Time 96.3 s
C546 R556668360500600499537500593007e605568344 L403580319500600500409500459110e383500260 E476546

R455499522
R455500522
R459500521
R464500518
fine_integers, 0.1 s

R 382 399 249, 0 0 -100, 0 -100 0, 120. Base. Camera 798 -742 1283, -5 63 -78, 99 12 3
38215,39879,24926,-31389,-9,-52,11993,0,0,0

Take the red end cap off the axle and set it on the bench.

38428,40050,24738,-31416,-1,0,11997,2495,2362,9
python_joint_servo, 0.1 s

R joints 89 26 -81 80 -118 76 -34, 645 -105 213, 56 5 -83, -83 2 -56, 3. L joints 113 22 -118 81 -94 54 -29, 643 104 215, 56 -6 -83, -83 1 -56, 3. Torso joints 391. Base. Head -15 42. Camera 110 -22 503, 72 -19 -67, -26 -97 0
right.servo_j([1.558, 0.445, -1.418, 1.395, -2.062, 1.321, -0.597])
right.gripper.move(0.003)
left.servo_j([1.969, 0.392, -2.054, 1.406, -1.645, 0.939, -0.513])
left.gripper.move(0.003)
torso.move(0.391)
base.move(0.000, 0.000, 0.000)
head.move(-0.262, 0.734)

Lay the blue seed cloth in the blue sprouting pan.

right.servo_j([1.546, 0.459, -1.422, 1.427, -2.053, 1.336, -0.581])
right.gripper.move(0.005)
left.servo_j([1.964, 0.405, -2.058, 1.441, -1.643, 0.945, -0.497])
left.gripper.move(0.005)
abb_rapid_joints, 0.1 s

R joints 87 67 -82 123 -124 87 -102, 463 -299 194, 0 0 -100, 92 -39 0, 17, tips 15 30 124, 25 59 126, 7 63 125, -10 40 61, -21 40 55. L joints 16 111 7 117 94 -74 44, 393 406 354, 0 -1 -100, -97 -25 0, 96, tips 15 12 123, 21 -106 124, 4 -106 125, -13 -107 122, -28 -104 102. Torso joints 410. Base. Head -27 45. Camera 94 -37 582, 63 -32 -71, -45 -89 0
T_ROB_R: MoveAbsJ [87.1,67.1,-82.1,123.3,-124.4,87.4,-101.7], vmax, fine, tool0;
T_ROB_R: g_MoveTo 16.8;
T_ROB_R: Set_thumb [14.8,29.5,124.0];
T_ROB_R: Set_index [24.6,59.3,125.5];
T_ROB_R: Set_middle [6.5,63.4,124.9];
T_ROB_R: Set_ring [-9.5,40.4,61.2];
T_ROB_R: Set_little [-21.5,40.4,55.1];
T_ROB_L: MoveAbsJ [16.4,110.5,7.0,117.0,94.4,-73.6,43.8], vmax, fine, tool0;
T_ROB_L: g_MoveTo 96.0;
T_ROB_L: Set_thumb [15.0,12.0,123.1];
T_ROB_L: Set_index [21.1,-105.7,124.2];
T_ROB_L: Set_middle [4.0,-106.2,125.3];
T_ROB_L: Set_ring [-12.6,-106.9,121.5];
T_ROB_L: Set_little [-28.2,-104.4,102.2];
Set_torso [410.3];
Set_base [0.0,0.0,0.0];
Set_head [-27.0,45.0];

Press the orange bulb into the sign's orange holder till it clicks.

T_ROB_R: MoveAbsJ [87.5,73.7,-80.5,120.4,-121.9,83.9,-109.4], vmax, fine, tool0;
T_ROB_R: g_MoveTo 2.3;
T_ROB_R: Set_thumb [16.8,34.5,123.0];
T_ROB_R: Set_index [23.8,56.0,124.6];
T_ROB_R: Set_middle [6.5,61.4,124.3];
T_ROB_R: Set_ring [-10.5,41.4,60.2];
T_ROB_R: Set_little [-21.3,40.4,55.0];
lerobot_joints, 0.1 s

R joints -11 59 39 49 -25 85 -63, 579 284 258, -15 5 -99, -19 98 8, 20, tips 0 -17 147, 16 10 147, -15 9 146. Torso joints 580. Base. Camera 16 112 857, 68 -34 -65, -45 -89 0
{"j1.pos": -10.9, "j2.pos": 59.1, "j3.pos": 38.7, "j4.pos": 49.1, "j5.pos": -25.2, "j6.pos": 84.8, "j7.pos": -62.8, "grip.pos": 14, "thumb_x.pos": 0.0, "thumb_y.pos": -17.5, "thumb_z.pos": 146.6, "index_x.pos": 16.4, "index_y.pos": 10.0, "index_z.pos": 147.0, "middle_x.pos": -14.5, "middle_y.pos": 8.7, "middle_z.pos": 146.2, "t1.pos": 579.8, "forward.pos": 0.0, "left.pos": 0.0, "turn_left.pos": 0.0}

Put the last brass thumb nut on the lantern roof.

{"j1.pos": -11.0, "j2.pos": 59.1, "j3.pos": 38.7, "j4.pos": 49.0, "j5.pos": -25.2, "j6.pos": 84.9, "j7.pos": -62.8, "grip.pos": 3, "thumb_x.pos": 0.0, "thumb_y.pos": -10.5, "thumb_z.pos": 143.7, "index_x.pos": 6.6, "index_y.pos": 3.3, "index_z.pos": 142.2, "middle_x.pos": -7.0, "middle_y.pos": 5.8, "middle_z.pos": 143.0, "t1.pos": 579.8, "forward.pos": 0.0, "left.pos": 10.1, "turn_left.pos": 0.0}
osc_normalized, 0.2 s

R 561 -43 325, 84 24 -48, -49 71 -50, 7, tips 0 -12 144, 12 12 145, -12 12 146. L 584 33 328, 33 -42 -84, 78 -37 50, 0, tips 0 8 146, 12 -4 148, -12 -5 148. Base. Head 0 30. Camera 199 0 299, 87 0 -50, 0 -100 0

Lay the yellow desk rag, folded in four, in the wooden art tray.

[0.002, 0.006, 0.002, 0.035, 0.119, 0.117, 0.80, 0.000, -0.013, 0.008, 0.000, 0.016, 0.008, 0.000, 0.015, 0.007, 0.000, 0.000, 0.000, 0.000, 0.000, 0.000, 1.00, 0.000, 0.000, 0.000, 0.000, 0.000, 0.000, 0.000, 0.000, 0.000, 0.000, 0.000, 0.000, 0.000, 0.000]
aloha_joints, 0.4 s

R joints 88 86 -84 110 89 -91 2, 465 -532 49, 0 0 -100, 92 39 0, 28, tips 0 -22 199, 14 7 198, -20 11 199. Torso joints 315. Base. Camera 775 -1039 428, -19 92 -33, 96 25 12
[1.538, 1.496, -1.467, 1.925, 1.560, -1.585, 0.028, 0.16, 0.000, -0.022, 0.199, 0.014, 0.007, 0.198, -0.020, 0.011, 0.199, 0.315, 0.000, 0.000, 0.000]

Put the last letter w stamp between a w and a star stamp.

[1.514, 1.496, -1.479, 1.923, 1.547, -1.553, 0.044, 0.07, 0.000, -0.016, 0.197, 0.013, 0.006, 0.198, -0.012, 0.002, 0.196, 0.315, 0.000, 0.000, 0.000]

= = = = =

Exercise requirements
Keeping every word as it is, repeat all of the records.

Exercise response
Time 96.3 s
C546 R556668360500600499537500593007e605568344 L403580319500600500409500459110e383500260 E476546

R455499522
R455500522
R459500521
R464500518
fine_integers, 0.1 s

R 382 399 249, 0 0 -100, 0 -100 0, 120. Base. Camera 798 -742 1283, -5 63 -78, 99 12 3
38215,39879,24926,-31389,-9,-52,11993,0,0,0

Take the red end cap off the axle and set it on the bench.

38428,40050,24738,-31416,-1,0,11997,2495,2362,9
python_joint_servo, 0.1 s

R joints 89 26 -81 80 -118 76 -34, 645 -105 213, 56 5 -83, -83 2 -56, 3. L joints 113 22 -118 81 -94 54 -29, 643 104 215, 56 -6 -83, -83 1 -56, 3. Torso joints 391. Base. Head -15 42. Camera 110 -22 503, 72 -19 -67, -26 -97 0
right.servo_j([1.558, 0.445, -1.418, 1.395, -2.062, 1.321, -0.597])
right.gripper.move(0.003)
left.servo_j([1.969, 0.392, -2.054, 1.406, -1.645, 0.939, -0.513])
left.gripper.move(0.003)
torso.move(0.391)
base.move(0.000, 0.000, 0.000)
head.move(-0.262, 0.734)

Lay the blue seed cloth in the blue sprouting pan.

right.servo_j([1.546, 0.459, -1.422, 1.427, -2.053, 1.336, -0.581])
right.gripper.move(0.005)
left.servo_j([1.964, 0.405, -2.058, 1.441, -1.643, 0.945, -0.497])
left.gripper.move(0.005)
abb_rapid_joints, 0.1 s

R joints 87 67 -82 123 -124 87 -102, 463 -299 194, 0 0 -100, 92 -39 0, 17, tips 15 30 124, 25 59 126, 7 63 125, -10 40 61, -21 40 55. L joints 16 111 7 117 94 -74 44, 393 406 354, 0 -1 -100, -97 -25 0, 96, tips 15 12 123, 21 -106 124, 4 -106 125, -13 -107 122, -28 -104 102. Torso joints 410. Base. Head -27 45. Camera 94 -37 582, 63 -32 -71, -45 -89 0
T_ROB_R: MoveAbsJ [87.1,67.1,-82.1,123.3,-124.4,87.4,-101.7], vmax, fine, tool0;
T_ROB_R: g_MoveTo 16.8;
T_ROB_R: Set_thumb [14.8,29.5,124.0];
T_ROB_R: Set_index [24.6,59.3,125.5];
T_ROB_R: Set_middle [6.5,63.4,124.9];
T_ROB_R: Set_ring [-9.5,40.4,61.2];
T_ROB_R: Set_little [-21.5,40.4,55.1];
T_ROB_L: MoveAbsJ [16.4,110.5,7.0,117.0,94.4,-73.6,43.8], vmax, fine, tool0;
T_ROB_L: g_MoveTo 96.0;
T_ROB_L: Set_thumb [15.0,12.0,123.1];
T_ROB_L: Set_index [21.1,-105.7,124.2];
T_ROB_L: Set_middle [4.0,-106.2,125.3];
T_ROB_L: Set_ring [-12.6,-106.9,121.5];
T_ROB_L: Set_little [-28.2,-104.4,102.2];
Set_torso [410.3];
Set_base [0.0,0.0,0.0];
Set_head [-27.0,45.0];

Press the orange bulb into the sign's orange holder till it clicks.

T_ROB_R: MoveAbsJ [87.5,73.7,-80.5,120.4,-121.9,83.9,-109.4], vmax, fine, tool0;
T_ROB_R: g_MoveTo 2.3;
T_ROB_R: Set_thumb [16.8,34.5,123.0];
T_ROB_R: Set_index [23.8,56.0,124.6];
T_ROB_R: Set_middle [6.5,61.4,124.3];
T_ROB_R: Set_ring [-10.5,41.4,60.2];
T_ROB_R: Set_little [-21.3,40.4,55.0];
lerobot_joints, 0.1 s

R joints -11 59 39 49 -25 85 -63, 579 284 258, -15 5 -99, -19 98 8, 20, tips 0 -17 147, 16 10 147, -15 9 146. Torso joints 580. Base. Camera 16 112 857, 68 -34 -65, -45 -89 0
{"j1.pos": -10.9, "j2.pos": 59.1, "j3.pos": 38.7, "j4.pos": 49.1, "j5.pos": -25.2, "j6.pos": 84.8, "j7.pos": -62.8, "grip.pos": 14, "thumb_x.pos": 0.0, "thumb_y.pos": -17.5, "thumb_z.pos": 146.6, "index_x.pos": 16.4, "index_y.pos": 10.0, "index_z.pos": 147.0, "middle_x.pos": -14.5, "middle_y.pos": 8.7, "middle_z.pos": 146.2, "t1.pos": 579.8, "forward.pos": 0.0, "left.pos": 0.0, "turn_left.pos": 0.0}

Put the last brass thumb nut on the lantern roof.

{"j1.pos": -11.0, "j2.pos": 59.1, "j3.pos": 38.7, "j4.pos": 49.0, "j5.pos": -25.2, "j6.pos": 84.9, "j7.pos": -62.8, "grip.pos": 3, "thumb_x.pos": 0.0, "thumb_y.pos": -10.5, "thumb_z.pos": 143.7, "index_x.pos": 6.6, "index_y.pos": 3.3, "index_z.pos": 142.2, "middle_x.pos": -7.0, "middle_y.pos": 5.8, "middle_z.pos": 143.0, "t1.pos": 579.8, "forward.pos": 0.0, "left.pos": 10.1, "turn_left.pos": 0.0}
osc_normalized, 0.2 s

R 561 -43 325, 84 24 -48, -49 71 -50, 7, tips 0 -12 144, 12 12 145, -12 12 146. L 584 33 328, 33 -42 -84, 78 -37 50, 0, tips 0 8 146, 12 -4 148, -12 -5 148. Base. Head 0 30. Camera 199 0 299, 87 0 -50, 0 -100 0

Lay the yellow desk rag, folded in four, in the wooden art tray.

[0.002, 0.006, 0.002, 0.035, 0.119, 0.117, 0.80, 0.000, -0.013, 0.008, 0.000, 0.016, 0.008, 0.000, 0.015, 0.007, 0.000, 0.000, 0.000, 0.000, 0.000, 0.000, 1.00, 0.000, 0.000, 0.000, 0.000, 0.000, 0.000, 0.000, 0.000, 0.000, 0.000, 0.000, 0.000, 0.000, 0.000]
aloha_joints, 0.4 s

R joints 88 86 -84 110 89 -91 2, 465 -532 49, 0 0 -100, 92 39 0, 28, tips 0 -22 199, 14 7 198, -20 11 199. Torso joints 315. Base. Camera 775 -1039 428, -19 92 -33, 96 25 12
[1.538, 1.496, -1.467, 1.925, 1.560, -1.585, 0.028, 0.16, 0.000, -0.022, 0.199, 0.014, 0.007, 0.198, -0.020, 0.011, 0.199, 0.315, 0.000, 0.000, 0.000]

Put the last letter w stamp between a w and a star stamp.

[1.514, 1.496, -1.479, 1.923, 1.547, -1.553, 0.044, 0.07, 0.000, -0.016, 0.197, 0.013, 0.006, 0.198, -0.012, 0.002, 0.196, 0.315, 0.000, 0.000, 0.000]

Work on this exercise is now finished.